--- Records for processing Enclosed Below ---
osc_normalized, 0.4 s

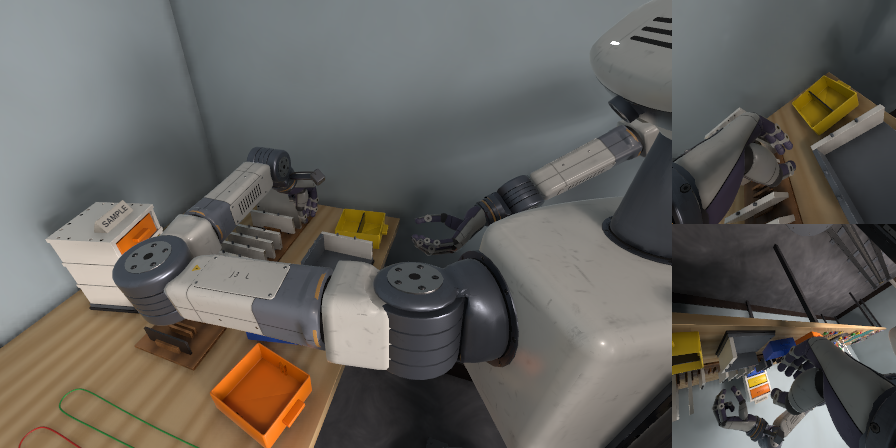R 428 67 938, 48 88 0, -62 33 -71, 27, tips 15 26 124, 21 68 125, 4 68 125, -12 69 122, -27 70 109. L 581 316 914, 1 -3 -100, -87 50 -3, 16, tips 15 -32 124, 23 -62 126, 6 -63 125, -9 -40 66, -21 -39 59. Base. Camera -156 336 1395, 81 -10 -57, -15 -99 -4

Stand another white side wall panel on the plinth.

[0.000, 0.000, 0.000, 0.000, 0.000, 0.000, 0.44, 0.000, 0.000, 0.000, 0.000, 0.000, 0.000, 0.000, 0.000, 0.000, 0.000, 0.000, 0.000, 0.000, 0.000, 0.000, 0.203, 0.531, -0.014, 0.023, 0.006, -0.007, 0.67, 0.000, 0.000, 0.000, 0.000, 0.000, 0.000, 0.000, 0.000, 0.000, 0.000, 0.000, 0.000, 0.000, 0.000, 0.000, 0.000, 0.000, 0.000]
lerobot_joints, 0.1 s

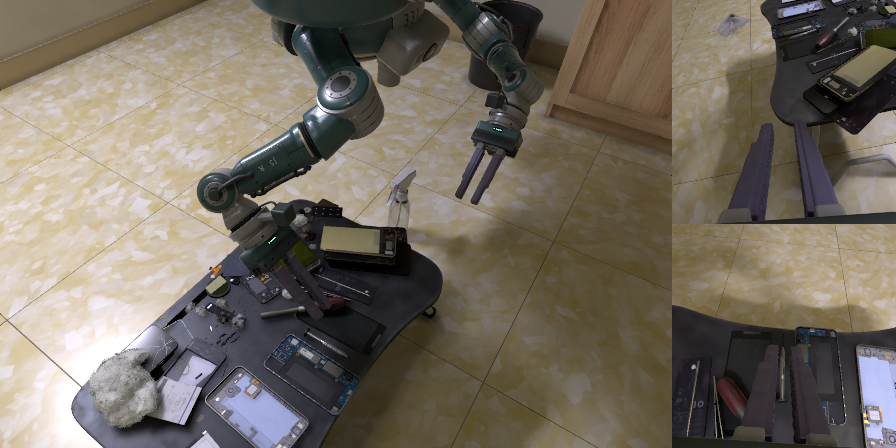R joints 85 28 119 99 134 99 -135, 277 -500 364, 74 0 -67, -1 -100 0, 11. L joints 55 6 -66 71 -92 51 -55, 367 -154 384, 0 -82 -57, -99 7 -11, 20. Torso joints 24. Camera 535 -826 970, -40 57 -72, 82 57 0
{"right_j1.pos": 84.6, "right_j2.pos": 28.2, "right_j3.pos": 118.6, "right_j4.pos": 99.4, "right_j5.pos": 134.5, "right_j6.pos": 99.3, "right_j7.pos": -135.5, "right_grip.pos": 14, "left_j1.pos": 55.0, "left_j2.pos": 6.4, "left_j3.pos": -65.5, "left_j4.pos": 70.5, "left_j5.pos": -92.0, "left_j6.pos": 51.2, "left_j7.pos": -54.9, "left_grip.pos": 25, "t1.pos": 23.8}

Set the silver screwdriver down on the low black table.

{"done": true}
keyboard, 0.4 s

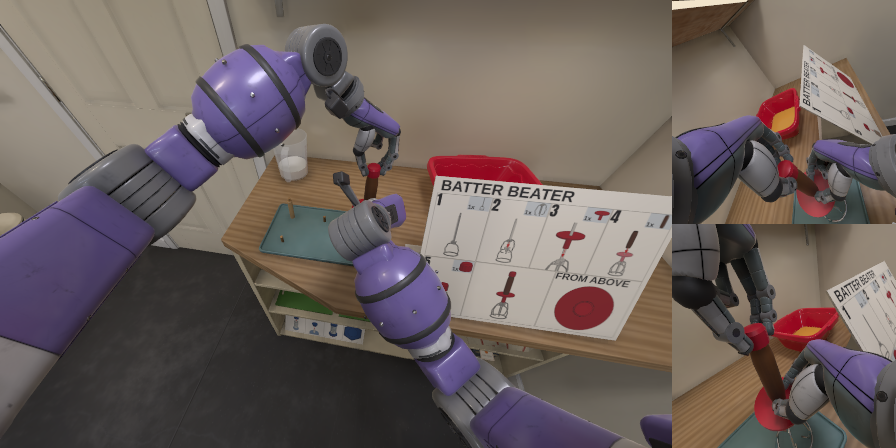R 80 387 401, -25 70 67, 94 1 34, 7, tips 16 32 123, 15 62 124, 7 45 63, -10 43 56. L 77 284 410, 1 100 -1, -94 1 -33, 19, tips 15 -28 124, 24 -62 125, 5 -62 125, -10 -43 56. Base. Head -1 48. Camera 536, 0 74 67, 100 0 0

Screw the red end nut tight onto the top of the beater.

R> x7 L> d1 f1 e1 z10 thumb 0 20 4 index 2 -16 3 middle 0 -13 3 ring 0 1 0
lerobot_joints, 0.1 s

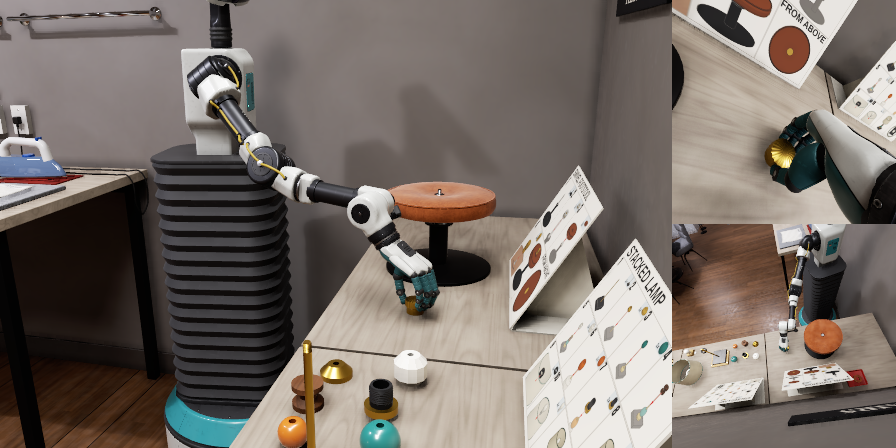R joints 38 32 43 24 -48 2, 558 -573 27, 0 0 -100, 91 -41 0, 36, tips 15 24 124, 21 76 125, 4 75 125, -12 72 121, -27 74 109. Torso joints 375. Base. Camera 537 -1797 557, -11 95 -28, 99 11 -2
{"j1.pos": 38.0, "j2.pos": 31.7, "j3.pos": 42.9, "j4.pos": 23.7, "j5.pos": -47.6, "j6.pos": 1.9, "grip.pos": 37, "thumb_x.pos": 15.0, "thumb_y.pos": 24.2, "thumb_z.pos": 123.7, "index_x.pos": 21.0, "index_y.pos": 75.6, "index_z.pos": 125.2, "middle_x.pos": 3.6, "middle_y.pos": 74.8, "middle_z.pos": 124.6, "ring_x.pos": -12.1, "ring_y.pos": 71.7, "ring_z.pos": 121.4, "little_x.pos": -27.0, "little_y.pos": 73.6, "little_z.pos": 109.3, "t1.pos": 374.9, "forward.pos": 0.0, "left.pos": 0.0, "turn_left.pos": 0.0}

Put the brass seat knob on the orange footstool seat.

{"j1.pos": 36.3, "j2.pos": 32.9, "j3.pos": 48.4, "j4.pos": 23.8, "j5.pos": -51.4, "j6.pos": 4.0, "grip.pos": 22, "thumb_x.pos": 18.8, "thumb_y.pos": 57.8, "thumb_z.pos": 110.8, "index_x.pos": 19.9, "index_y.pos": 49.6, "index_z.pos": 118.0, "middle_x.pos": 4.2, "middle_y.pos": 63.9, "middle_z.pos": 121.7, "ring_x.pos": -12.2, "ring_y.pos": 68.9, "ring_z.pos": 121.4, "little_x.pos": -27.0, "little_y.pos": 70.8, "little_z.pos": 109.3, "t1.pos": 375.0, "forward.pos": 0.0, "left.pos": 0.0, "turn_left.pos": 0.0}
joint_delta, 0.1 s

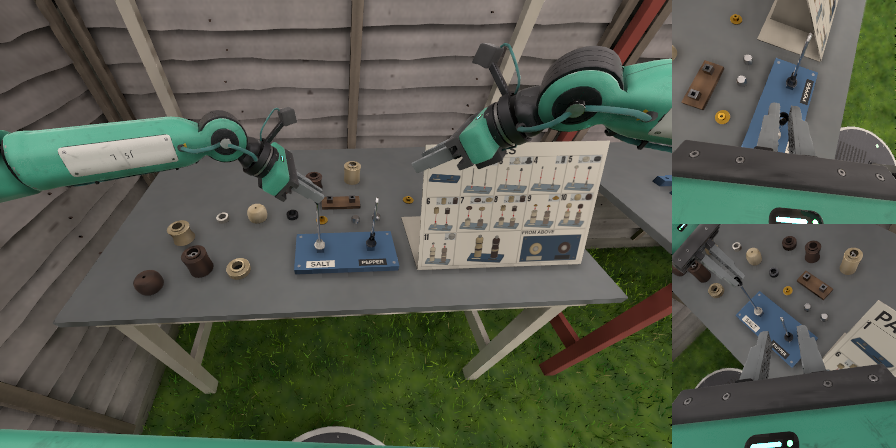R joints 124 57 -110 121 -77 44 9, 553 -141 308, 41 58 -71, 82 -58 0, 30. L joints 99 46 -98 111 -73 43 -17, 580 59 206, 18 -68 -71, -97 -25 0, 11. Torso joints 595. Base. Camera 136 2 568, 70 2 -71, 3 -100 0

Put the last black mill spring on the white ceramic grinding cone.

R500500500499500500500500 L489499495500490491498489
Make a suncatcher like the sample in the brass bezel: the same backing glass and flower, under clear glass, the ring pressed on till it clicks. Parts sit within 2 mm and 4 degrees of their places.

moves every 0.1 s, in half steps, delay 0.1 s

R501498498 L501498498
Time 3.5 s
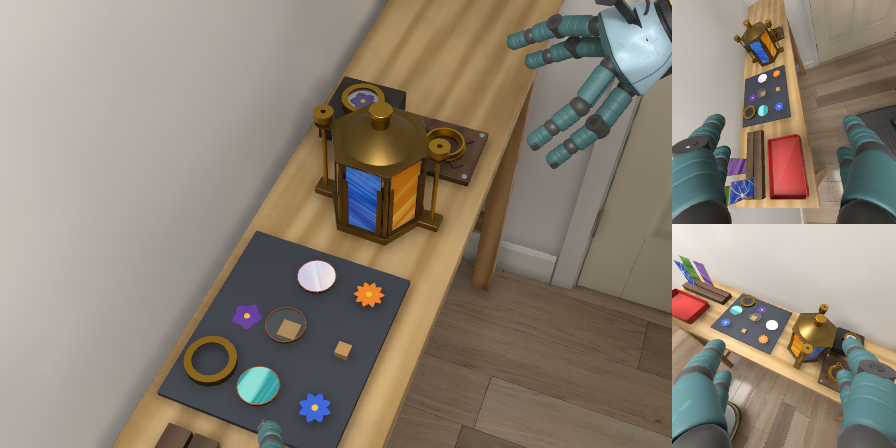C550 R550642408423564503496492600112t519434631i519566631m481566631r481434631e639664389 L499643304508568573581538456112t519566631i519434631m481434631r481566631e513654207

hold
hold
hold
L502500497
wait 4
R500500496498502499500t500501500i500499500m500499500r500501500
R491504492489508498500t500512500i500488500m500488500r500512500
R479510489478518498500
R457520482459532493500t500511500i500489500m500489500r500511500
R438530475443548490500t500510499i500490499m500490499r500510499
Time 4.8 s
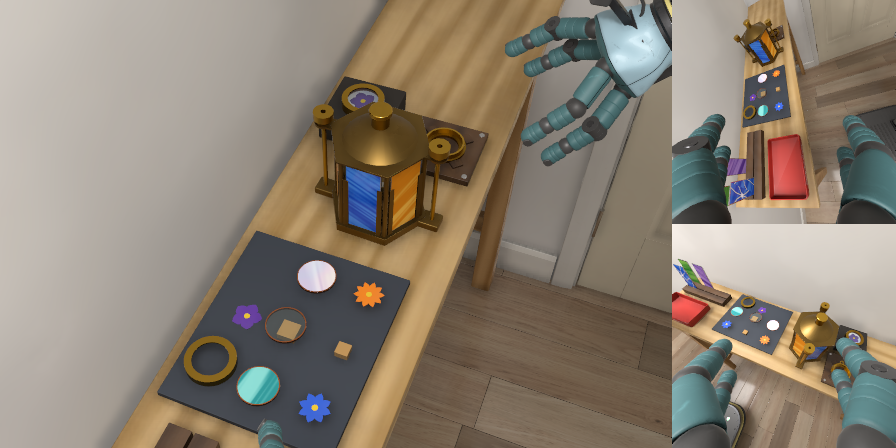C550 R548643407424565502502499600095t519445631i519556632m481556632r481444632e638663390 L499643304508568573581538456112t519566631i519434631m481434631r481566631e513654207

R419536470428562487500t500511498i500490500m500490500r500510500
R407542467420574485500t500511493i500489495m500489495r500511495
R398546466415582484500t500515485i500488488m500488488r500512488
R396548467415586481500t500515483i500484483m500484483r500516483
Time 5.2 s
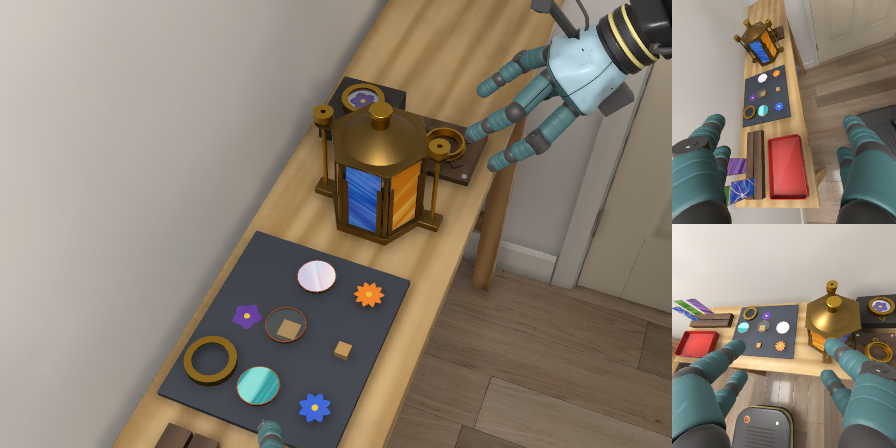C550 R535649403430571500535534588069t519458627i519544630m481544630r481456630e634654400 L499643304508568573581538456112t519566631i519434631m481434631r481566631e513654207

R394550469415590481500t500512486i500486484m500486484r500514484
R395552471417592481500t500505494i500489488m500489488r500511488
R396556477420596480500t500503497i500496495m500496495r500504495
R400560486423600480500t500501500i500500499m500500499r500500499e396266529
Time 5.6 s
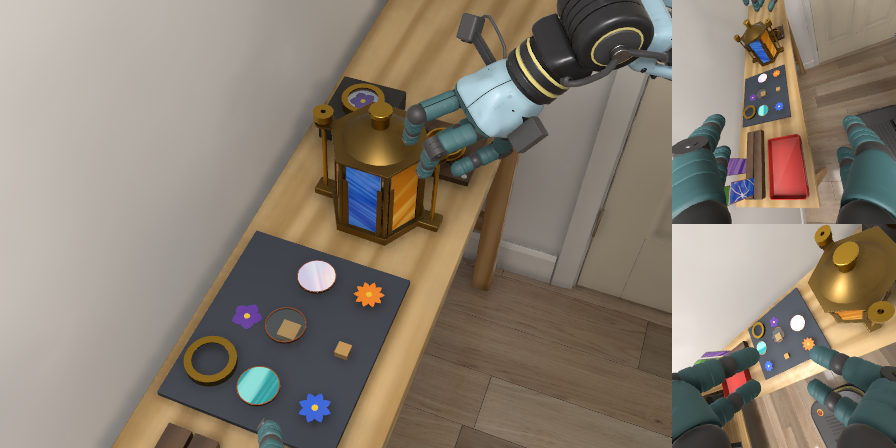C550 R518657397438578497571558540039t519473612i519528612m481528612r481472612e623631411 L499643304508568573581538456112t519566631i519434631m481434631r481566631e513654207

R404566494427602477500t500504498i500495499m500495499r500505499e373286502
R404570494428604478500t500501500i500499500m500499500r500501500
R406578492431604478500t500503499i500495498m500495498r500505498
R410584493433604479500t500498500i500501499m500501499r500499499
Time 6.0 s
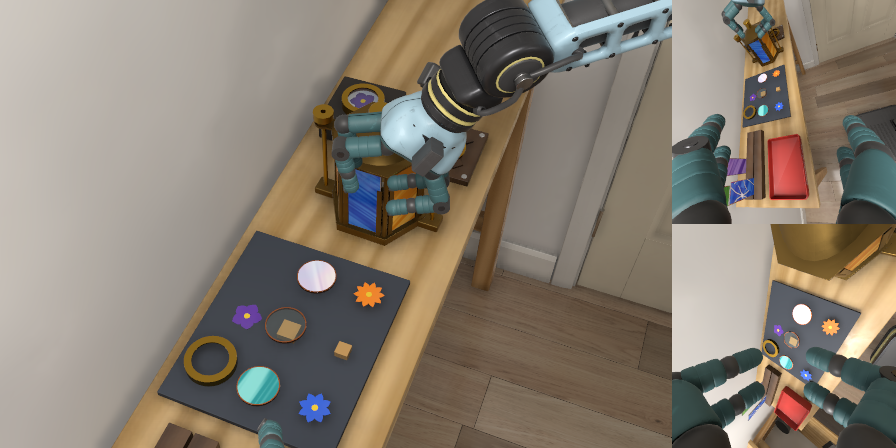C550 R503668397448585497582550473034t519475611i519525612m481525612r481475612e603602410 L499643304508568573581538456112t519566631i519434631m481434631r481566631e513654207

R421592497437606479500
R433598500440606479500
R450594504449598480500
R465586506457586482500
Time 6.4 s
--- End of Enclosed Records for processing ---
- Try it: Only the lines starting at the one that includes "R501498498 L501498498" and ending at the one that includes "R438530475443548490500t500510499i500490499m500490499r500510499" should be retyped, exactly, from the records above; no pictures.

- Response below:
R501498498 L501498498
Time 3.5 s
C550 R550642408423564503496492600112t519434631i519566631m481566631r481434631e639664389 L499643304508568573581538456112t519566631i519434631m481434631r481566631e513654207

hold
hold
hold
L502500497
wait 4
R500500496498502499500t500501500i500499500m500499500r500501500
R491504492489508498500t500512500i500488500m500488500r500512500
R479510489478518498500
R457520482459532493500t500511500i500489500m500489500r500511500
R438530475443548490500t500510499i500490499m500490499r500510499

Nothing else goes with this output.